3.5松本清張の短編を見事に映像化した傑作

2022年9月1日
Androidアプリから投稿
鑑賞方法:CS/BS/ケーブル

WOWOWの放送を録画にて。

終業後、ビアホールでジョッキを2杯、パチンコを楽しんでから部下である女性社員の住まいで情事に耽り、帰宅すると子供らはまだテレビを見ていて、妻子とそれなりの会話を交わす。
なんと充実した時間の過ごし方だろうか。

主演の小林圭樹はサラリーマン喜劇でキャリアを積んでいて、とぼけたキャラクターが得意の俳優だ。
自分の社内不倫を隠すために、殺人の濡れ衣を着せられた男を見放し、結局は自分が別の殺人事件で濡れ衣を着させられることになる。運命の皮肉に翻弄される中年男をシリアスに演じて、いくつかの主演男優賞を得ている。

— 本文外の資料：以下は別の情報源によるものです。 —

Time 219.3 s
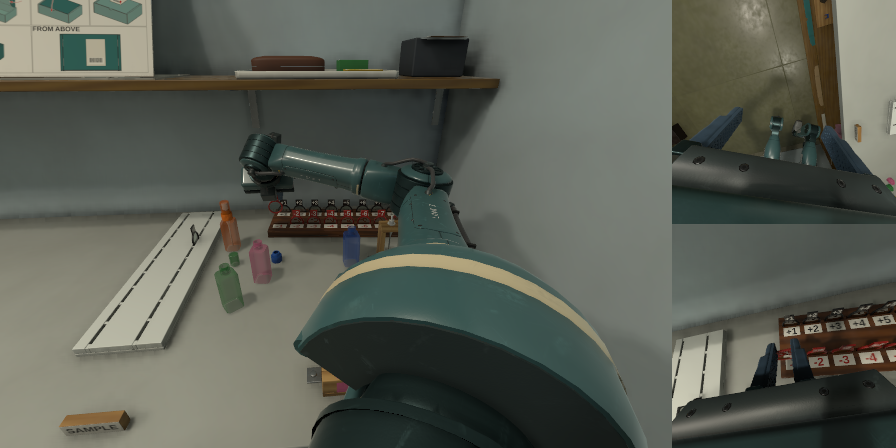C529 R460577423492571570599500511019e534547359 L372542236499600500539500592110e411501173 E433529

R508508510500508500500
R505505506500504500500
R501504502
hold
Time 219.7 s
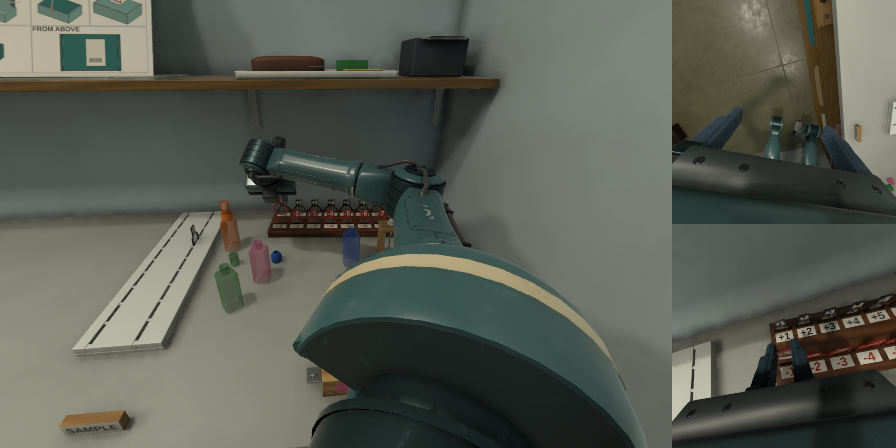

主人公の供述の矛盾を突く刑事役の西村晃が、また良い。「また映画ですか。あなたの話にはよく映画が出てきますなぁ〜」

松本清張の小説は短編が映画や単発テレビドラマに向いている。シチュエーションと人間心理の組み合わせでハプニングを起こし、結局主人公は自滅するのだが、松本清張のウィットに富んだアイデアによって展開は先が読めない。
橋本忍が脚色した本作の主人公は、若い女を囲っているアパートの近くで偶然すれ違った顔見知りに挨拶をしてしまい、不倫が明るみに出るのではないかと疑心暗鬼に駆られる気の小さい男だ。この性格設定が明確なので、追い詰められる主人公の心理が分かりやすい。
また、高度成長期真っ只中の大手企業サラリーマンの生活と、対比的にノルマに追われて追い詰められた外交員の姿を見せて、当時の社会的明暗が逆転する皮肉にもなっている。